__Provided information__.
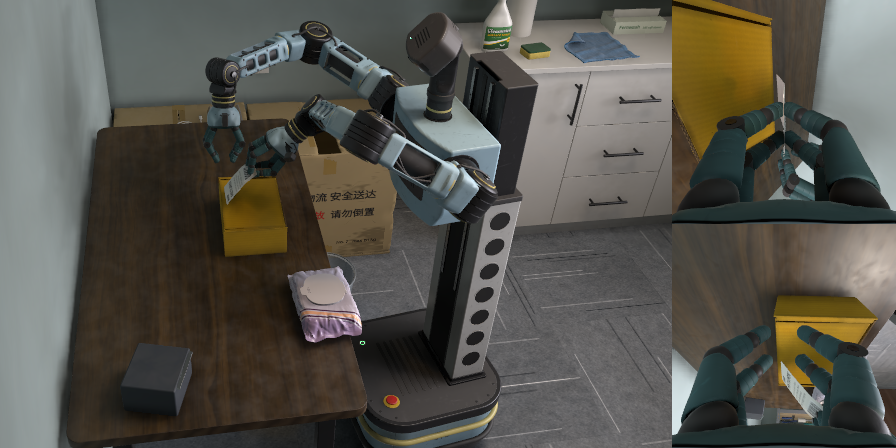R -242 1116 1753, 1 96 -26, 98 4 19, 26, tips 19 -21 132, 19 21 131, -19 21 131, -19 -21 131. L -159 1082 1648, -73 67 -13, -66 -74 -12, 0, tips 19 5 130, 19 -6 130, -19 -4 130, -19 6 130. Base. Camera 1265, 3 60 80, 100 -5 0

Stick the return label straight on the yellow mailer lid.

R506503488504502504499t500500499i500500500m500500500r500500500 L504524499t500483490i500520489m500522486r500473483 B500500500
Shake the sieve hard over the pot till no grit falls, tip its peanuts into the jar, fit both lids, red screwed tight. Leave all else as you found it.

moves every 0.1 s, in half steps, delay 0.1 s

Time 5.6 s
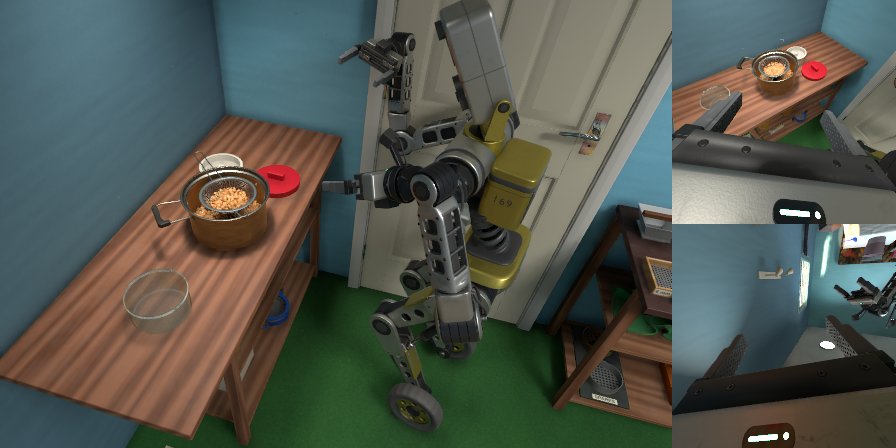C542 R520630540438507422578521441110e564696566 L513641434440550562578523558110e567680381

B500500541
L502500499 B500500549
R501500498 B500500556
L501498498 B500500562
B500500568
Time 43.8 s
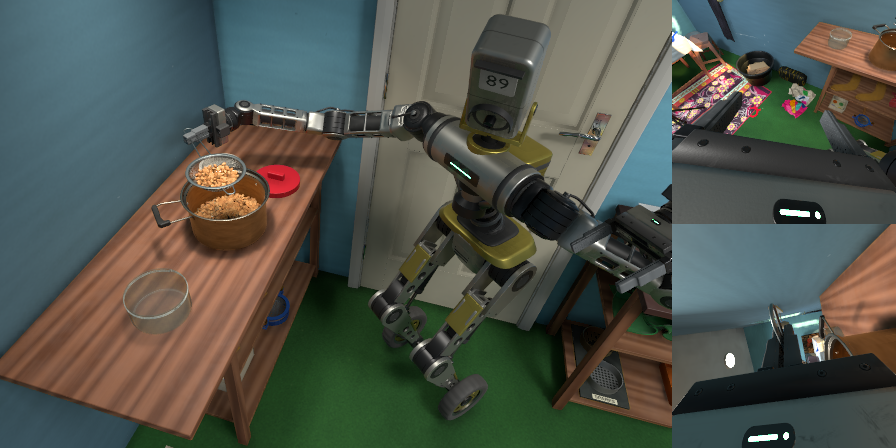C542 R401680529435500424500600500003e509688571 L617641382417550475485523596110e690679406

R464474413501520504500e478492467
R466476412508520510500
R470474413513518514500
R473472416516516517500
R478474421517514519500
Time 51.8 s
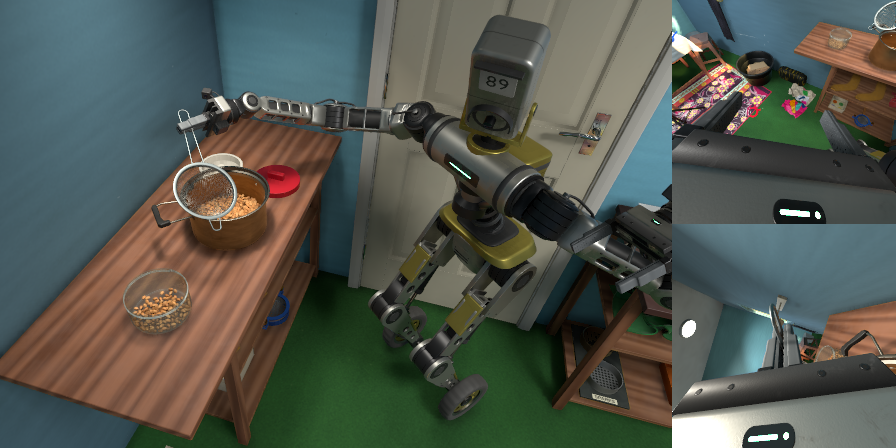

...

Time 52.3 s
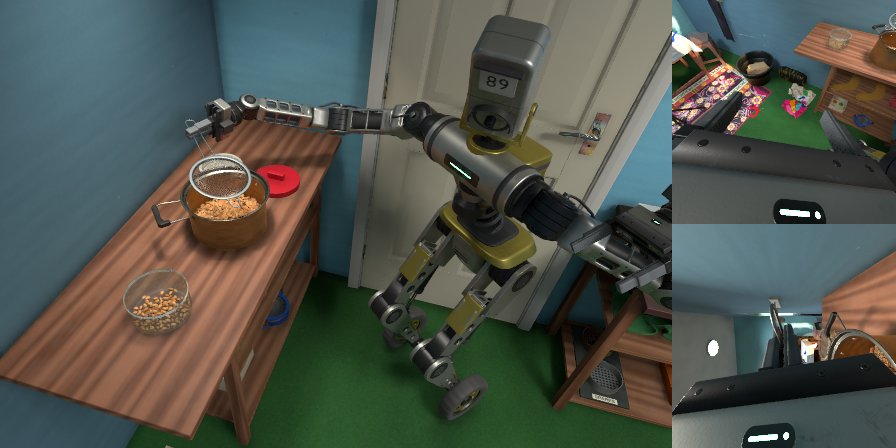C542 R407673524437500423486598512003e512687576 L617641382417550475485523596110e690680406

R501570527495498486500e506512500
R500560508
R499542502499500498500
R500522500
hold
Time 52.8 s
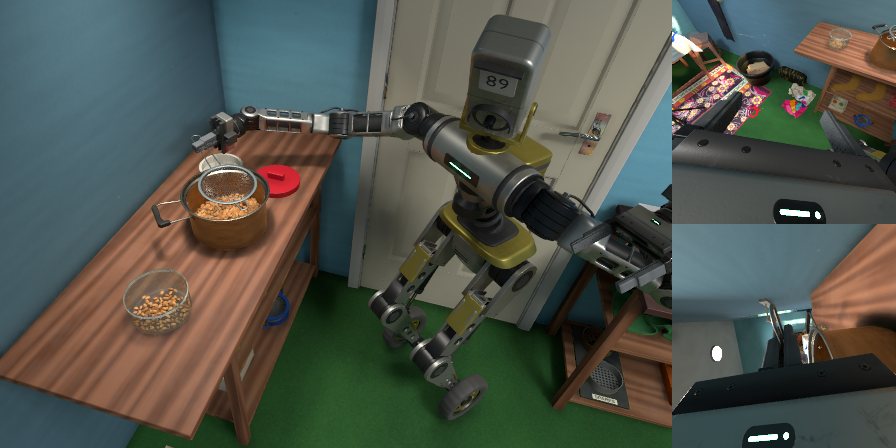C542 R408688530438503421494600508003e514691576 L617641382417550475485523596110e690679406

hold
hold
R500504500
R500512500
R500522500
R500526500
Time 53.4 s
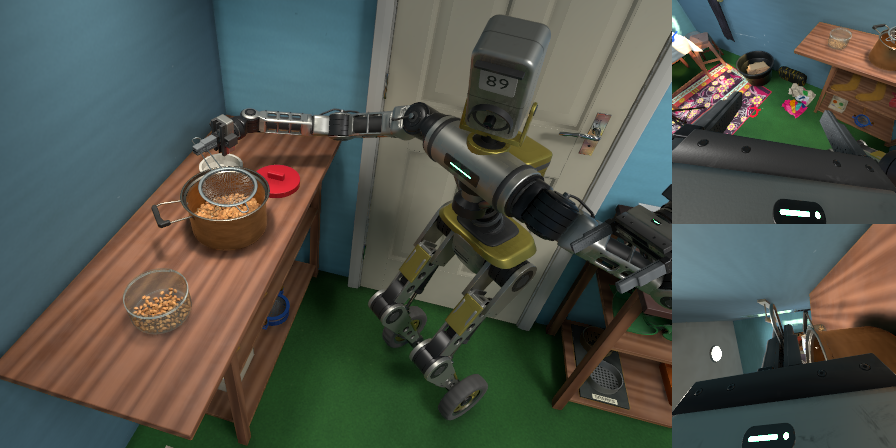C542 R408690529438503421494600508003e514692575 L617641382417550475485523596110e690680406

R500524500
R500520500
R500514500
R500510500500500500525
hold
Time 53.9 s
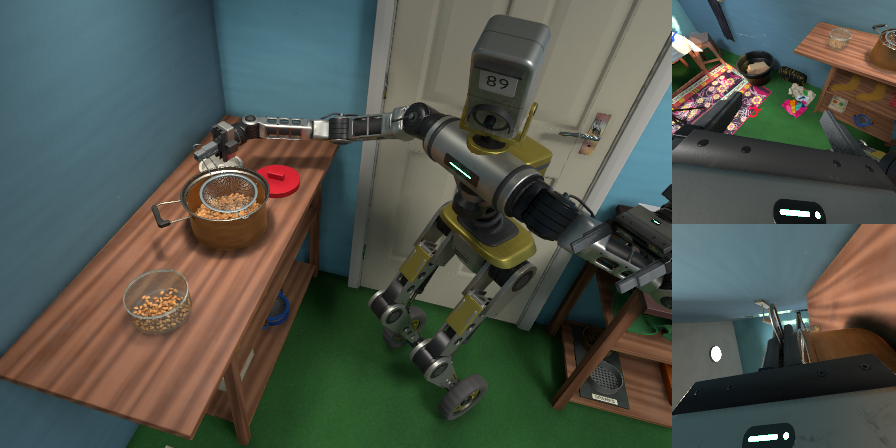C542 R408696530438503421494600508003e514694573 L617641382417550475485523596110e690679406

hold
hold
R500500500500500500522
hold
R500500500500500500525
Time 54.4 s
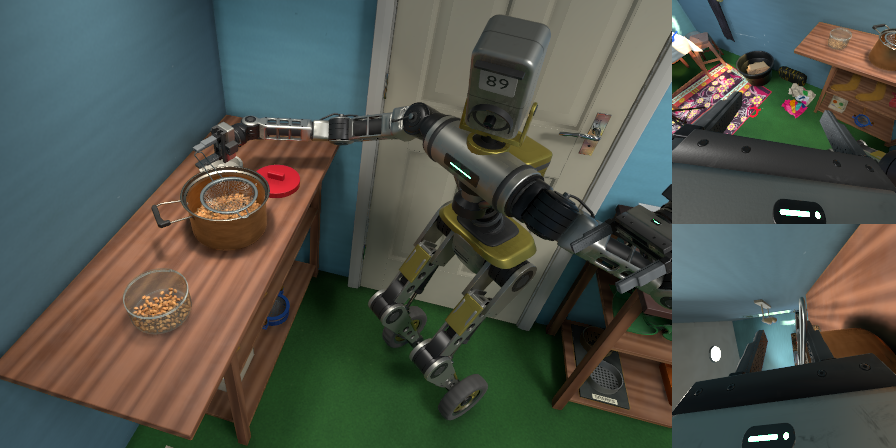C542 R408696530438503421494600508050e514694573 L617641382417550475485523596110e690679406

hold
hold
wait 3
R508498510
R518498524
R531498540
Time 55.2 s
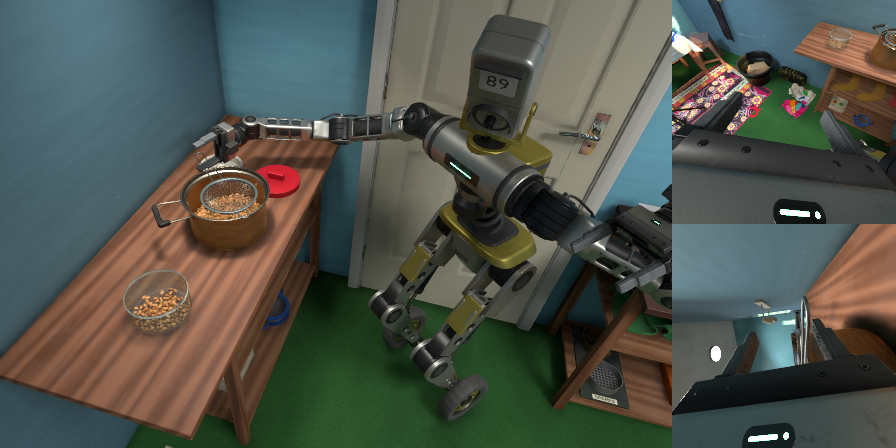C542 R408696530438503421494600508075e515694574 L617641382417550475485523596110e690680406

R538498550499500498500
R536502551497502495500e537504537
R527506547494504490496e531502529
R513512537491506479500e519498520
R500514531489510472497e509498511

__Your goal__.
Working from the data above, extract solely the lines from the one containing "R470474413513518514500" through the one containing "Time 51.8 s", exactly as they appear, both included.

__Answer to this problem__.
R470474413513518514500
R473472416516516517500
R478474421517514519500
Time 51.8 s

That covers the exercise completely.